RayLLM: Simplifying LLM Deployment with Ray Serve
Introduction
RayLLM is an innovative project aimed at streamlining the setup and deployment of large language models (LLMs) using Ray Serve. Although initially focused on creating a separate library, the project now integrates seamless deployment examples into Ray Serve's documentation, reducing complexity for users and eliminating the need to learn an additional library.
What is RayLLM?
RayLLM, originally known as Aviary, is a solution for serving and managing various open-source LLMs efficiently. It's designed on top of Ray Serve, offering users a powerful and streamlined experience.

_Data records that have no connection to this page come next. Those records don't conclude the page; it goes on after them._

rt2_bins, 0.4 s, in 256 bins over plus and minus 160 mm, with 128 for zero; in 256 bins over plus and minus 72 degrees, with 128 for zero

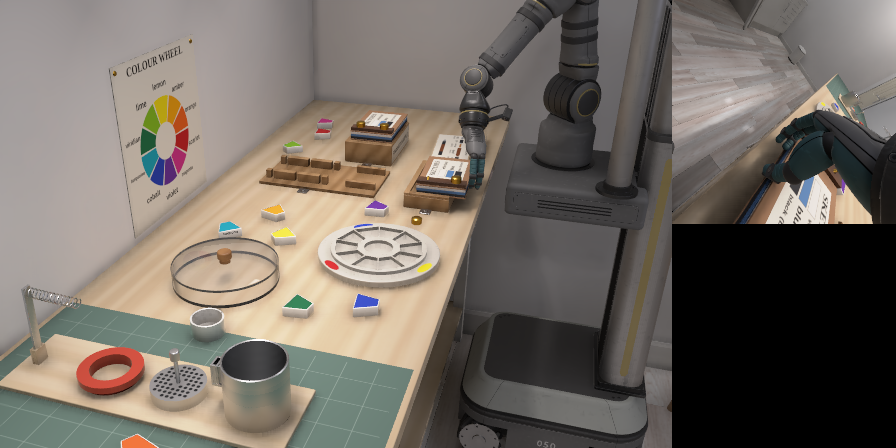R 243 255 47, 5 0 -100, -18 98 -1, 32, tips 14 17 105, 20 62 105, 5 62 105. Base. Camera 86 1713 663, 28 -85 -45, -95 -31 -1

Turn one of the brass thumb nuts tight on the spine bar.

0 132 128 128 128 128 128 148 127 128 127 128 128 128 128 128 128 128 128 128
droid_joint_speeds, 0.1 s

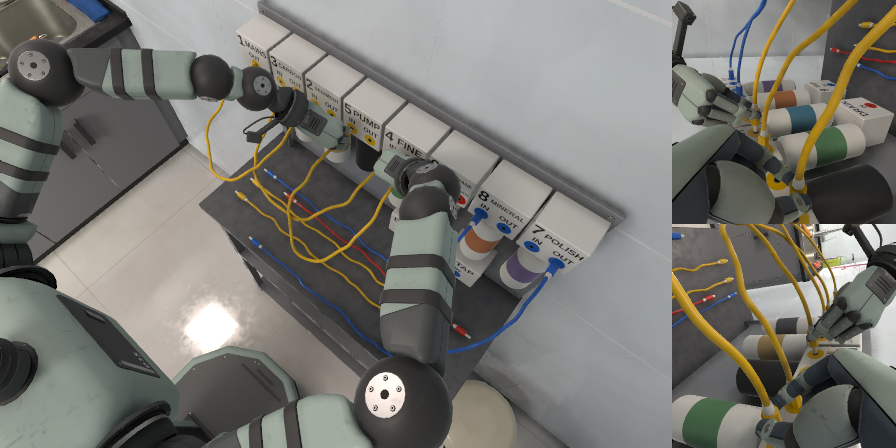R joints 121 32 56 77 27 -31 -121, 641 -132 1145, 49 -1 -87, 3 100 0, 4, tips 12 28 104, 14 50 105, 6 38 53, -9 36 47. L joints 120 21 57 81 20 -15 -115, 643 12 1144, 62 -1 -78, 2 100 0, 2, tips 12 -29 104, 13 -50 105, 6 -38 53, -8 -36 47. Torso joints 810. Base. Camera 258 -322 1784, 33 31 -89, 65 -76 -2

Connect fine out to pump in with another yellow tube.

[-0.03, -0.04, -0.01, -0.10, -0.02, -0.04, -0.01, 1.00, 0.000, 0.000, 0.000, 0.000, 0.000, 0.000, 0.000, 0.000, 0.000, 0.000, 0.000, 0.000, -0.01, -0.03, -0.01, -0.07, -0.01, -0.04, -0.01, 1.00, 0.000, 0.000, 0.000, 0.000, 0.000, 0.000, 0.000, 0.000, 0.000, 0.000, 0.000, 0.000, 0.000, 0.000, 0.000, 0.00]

Key features of RayLLM include:
- A wide array of pre-configured open-source LLMs.
- Compatibility with Transformer models from Hugging Face Hub or local storage.
- Simplified deployment and integration processes for multiple and new LLMs.

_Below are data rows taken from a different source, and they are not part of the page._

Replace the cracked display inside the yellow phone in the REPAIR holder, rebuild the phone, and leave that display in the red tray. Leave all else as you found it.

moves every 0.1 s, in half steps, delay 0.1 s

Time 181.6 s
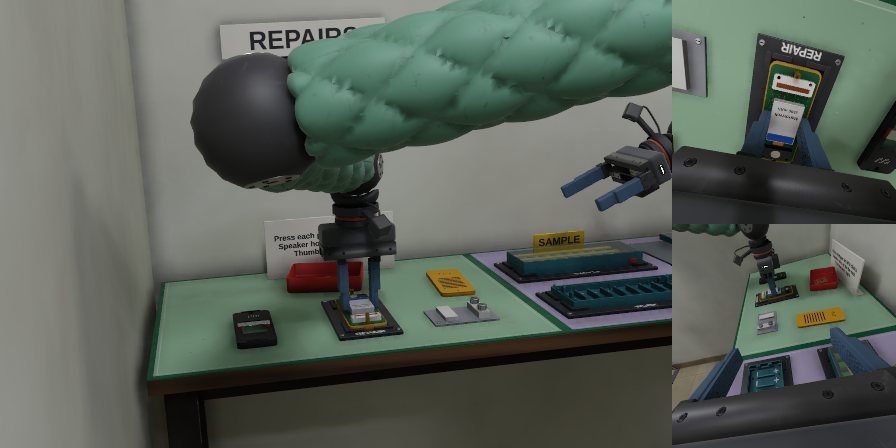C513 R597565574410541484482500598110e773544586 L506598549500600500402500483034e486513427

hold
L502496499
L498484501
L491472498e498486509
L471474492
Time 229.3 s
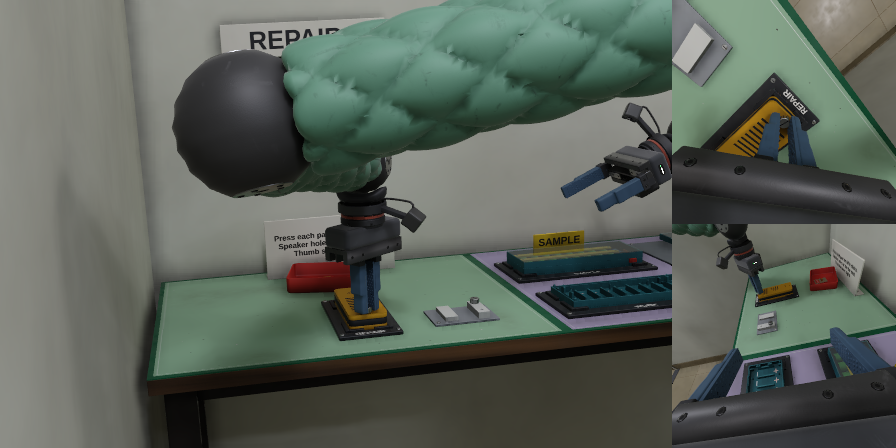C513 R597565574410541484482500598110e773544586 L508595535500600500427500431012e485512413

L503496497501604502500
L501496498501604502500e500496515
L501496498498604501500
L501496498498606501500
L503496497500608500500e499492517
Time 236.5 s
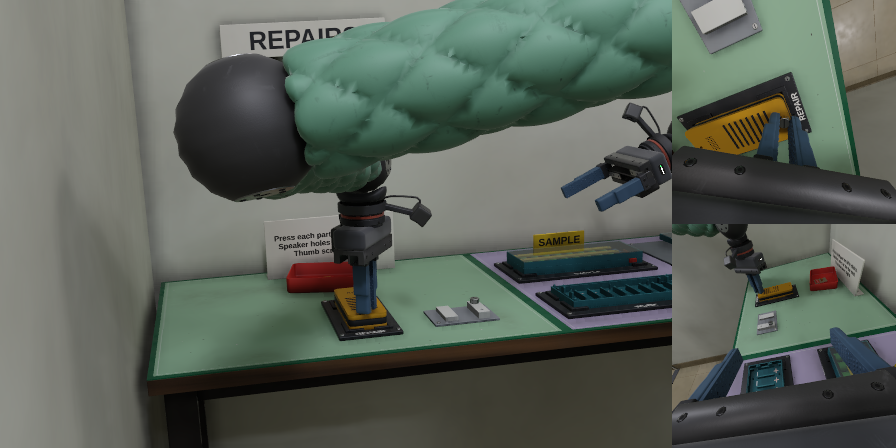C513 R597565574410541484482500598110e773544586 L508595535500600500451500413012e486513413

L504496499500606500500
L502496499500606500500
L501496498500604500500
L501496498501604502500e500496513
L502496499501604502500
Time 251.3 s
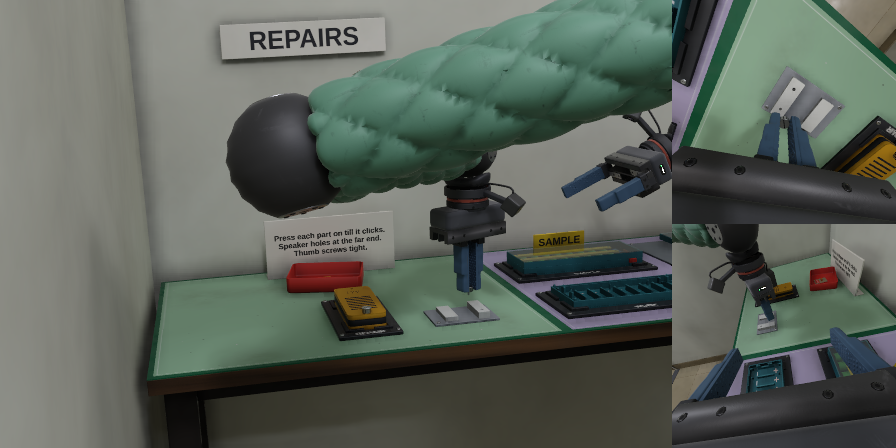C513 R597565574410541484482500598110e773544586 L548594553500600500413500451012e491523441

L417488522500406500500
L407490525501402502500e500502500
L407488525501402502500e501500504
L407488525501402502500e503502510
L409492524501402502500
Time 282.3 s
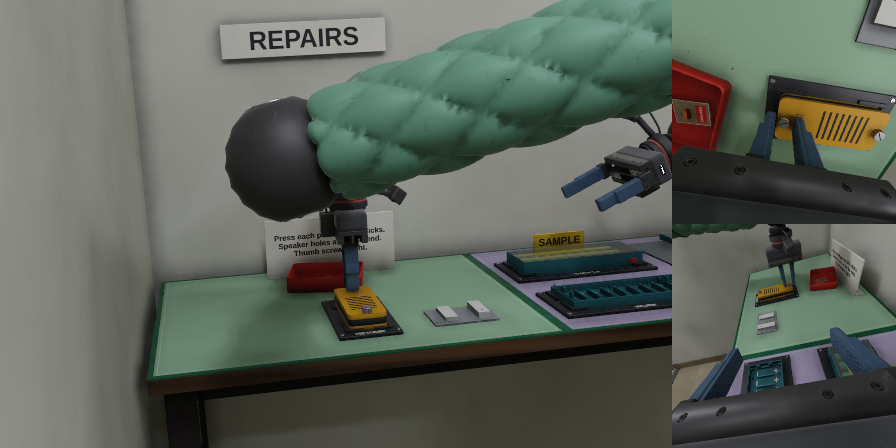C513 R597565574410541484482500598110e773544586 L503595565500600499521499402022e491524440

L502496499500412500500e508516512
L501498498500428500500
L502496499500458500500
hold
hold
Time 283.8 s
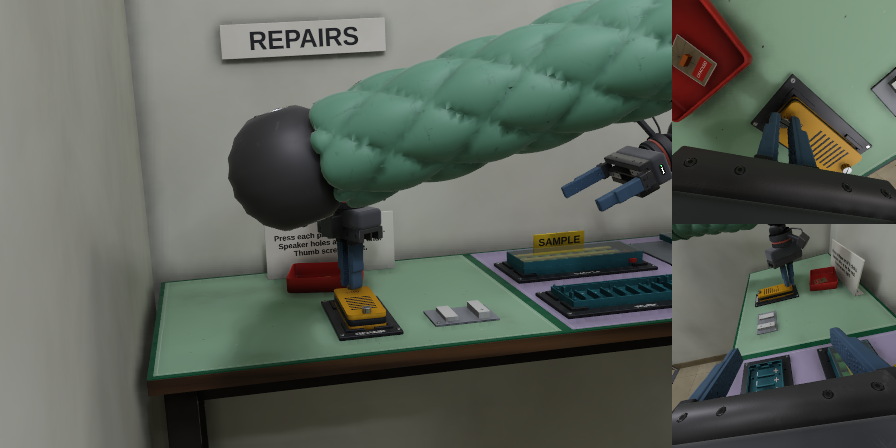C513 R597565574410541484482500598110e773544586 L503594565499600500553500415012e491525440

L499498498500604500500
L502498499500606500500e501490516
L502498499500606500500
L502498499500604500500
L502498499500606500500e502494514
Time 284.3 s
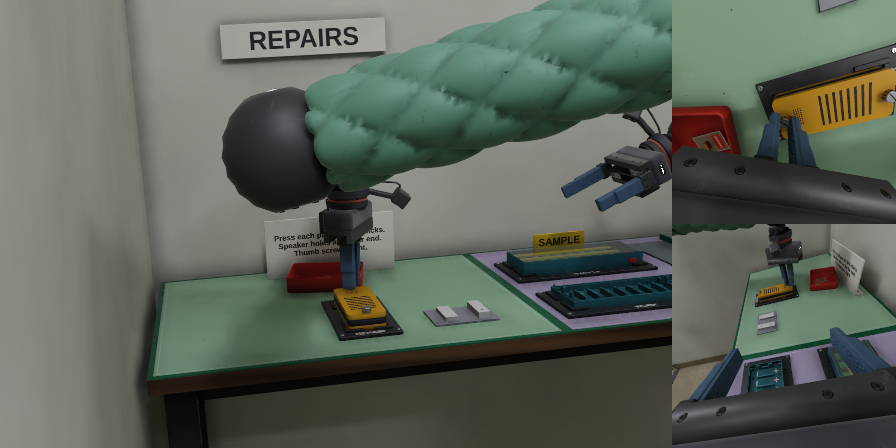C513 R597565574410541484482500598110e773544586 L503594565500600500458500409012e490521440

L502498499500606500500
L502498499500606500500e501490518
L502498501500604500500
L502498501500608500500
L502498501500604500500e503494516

- Unique autoscaling capabilities, including scaling down to zero when no demand is present.
- Full support for multi-GPU and multi-node deployments.
- Advanced performance features like continuous batching, model quantization, and streaming.
- A REST API reminiscent of OpenAI's API, facilitating easy migration and cross-testing.
- Support for multiple LLM backends such as vLLM and TensorRT-LLM.
Deployment and Use
Local Deployment
For local deployment, it is advised to use the official Docker image anyscale/ray-llm
. This simplifies the process as manual installation is not supported due to specific dependencies. A basic deployment can be initiated using:
docker run -it --gpus all --shm-size 1g -p 8000:8000 -e HF_HOME=~/data -v $cache_dir:~/data anyscale/ray-llm:latest bash
# Inside docker container
serve run ~/serve_configs/amazon--LightGPT.yaml
Deployment on a Ray Cluster
RayLLM also supports deployment on Ray Clusters, particularly on AWS, provided that AWS credentials are exported and configured correctly.
export AWS_ACCESS_KEY_ID=...
export AWS_SECRET_ACCESS_KEY=...
export AWS_SESSION_TOKEN=...
Once set up, users can deploy models by connecting to the Ray Cluster and executing the necessary commands.
Kubernetes Deployment
RayLLM supports deployments on Kubernetes via KubeRay, with guidance available in the project's documentation.
Querying Models
Once models are deployed, clients outside the Docker container can query the backend. This can be done using:
- Curl for command line interaction.
- Python Scripts using the
requests
library for integrating deployments into applications. - OpenAI SDK by utilizing an OpenAI-compatible API.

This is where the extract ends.